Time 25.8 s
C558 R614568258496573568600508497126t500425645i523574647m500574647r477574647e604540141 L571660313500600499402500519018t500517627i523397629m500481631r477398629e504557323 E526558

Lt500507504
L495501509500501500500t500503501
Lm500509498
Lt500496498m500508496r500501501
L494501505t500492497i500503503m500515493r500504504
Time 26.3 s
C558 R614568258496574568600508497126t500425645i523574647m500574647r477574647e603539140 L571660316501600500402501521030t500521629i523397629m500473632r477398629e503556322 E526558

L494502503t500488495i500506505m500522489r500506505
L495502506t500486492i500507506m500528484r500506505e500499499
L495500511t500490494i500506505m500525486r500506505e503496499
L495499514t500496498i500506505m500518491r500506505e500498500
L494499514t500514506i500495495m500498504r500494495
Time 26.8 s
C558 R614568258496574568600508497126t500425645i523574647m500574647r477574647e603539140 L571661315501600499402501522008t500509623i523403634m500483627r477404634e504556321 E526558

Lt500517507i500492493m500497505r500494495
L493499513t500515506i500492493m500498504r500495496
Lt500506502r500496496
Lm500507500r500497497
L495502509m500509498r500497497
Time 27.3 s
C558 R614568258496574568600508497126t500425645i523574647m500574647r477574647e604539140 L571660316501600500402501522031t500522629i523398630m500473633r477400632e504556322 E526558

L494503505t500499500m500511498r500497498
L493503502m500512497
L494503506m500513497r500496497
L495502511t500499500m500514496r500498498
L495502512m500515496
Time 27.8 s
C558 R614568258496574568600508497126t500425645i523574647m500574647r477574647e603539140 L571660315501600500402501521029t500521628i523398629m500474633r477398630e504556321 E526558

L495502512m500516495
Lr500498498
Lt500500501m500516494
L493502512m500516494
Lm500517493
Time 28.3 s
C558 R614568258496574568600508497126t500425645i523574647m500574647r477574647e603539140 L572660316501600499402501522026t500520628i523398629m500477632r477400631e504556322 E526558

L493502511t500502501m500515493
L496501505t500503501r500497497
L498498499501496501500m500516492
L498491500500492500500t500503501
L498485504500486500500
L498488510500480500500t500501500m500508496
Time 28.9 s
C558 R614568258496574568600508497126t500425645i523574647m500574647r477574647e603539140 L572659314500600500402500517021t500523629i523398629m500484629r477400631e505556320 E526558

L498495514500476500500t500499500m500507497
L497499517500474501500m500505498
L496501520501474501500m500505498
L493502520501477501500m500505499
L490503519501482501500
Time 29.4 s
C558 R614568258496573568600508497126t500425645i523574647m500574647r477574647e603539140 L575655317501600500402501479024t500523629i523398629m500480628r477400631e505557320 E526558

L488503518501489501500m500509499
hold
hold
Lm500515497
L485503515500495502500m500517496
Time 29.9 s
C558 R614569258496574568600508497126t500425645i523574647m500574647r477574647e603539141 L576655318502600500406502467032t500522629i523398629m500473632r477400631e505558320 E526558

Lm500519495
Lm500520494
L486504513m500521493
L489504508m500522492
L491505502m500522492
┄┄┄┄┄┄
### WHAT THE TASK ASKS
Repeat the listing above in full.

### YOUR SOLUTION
Time 25.8 s
C558 R614568258496573568600508497126t500425645i523574647m500574647r477574647e604540141 L571660313500600499402500519018t500517627i523397629m500481631r477398629e504557323 E526558

Lt500507504
L495501509500501500500t500503501
Lm500509498
Lt500496498m500508496r500501501
L494501505t500492497i500503503m500515493r500504504
Time 26.3 s
C558 R614568258496574568600508497126t500425645i523574647m500574647r477574647e603539140 L571660316501600500402501521030t500521629i523397629m500473632r477398629e503556322 E526558

L494502503t500488495i500506505m500522489r500506505
L495502506t500486492i500507506m500528484r500506505e500499499
L495500511t500490494i500506505m500525486r500506505e503496499
L495499514t500496498i500506505m500518491r500506505e500498500
L494499514t500514506i500495495m500498504r500494495
Time 26.8 s
C558 R614568258496574568600508497126t500425645i523574647m500574647r477574647e603539140 L571661315501600499402501522008t500509623i523403634m500483627r477404634e504556321 E526558

Lt500517507i500492493m500497505r500494495
L493499513t500515506i500492493m500498504r500495496
Lt500506502r500496496
Lm500507500r500497497
L495502509m500509498r500497497
Time 27.3 s
C558 R614568258496574568600508497126t500425645i523574647m500574647r477574647e604539140 L571660316501600500402501522031t500522629i523398630m500473633r477400632e504556322 E526558

L494503505t500499500m500511498r500497498
L493503502m500512497
L494503506m500513497r500496497
L495502511t500499500m500514496r500498498
L495502512m500515496
Time 27.8 s
C558 R614568258496574568600508497126t500425645i523574647m500574647r477574647e603539140 L571660315501600500402501521029t500521628i523398629m500474633r477398630e504556321 E526558

L495502512m500516495
Lr500498498
Lt500500501m500516494
L493502512m500516494
Lm500517493
Time 28.3 s
C558 R614568258496574568600508497126t500425645i523574647m500574647r477574647e603539140 L572660316501600499402501522026t500520628i523398629m500477632r477400631e504556322 E526558

L493502511t500502501m500515493
L496501505t500503501r500497497
L498498499501496501500m500516492
L498491500500492500500t500503501
L498485504500486500500
L498488510500480500500t500501500m500508496
Time 28.9 s
C558 R614568258496574568600508497126t500425645i523574647m500574647r477574647e603539140 L572659314500600500402500517021t500523629i523398629m500484629r477400631e505556320 E526558

L498495514500476500500t500499500m500507497
L497499517500474501500m500505498
L496501520501474501500m500505498
L493502520501477501500m500505499
L490503519501482501500
Time 29.4 s
C558 R614568258496573568600508497126t500425645i523574647m500574647r477574647e603539140 L575655317501600500402501479024t500523629i523398629m500480628r477400631e505557320 E526558

L488503518501489501500m500509499
hold
hold
Lm500515497
L485503515500495502500m500517496
Time 29.9 s
C558 R614569258496574568600508497126t500425645i523574647m500574647r477574647e603539141 L576655318502600500406502467032t500522629i523398629m500473632r477400631e505558320 E526558

Lm500519495
Lm500520494
L486504513m500521493
L489504508m500522492
L491505502m500522492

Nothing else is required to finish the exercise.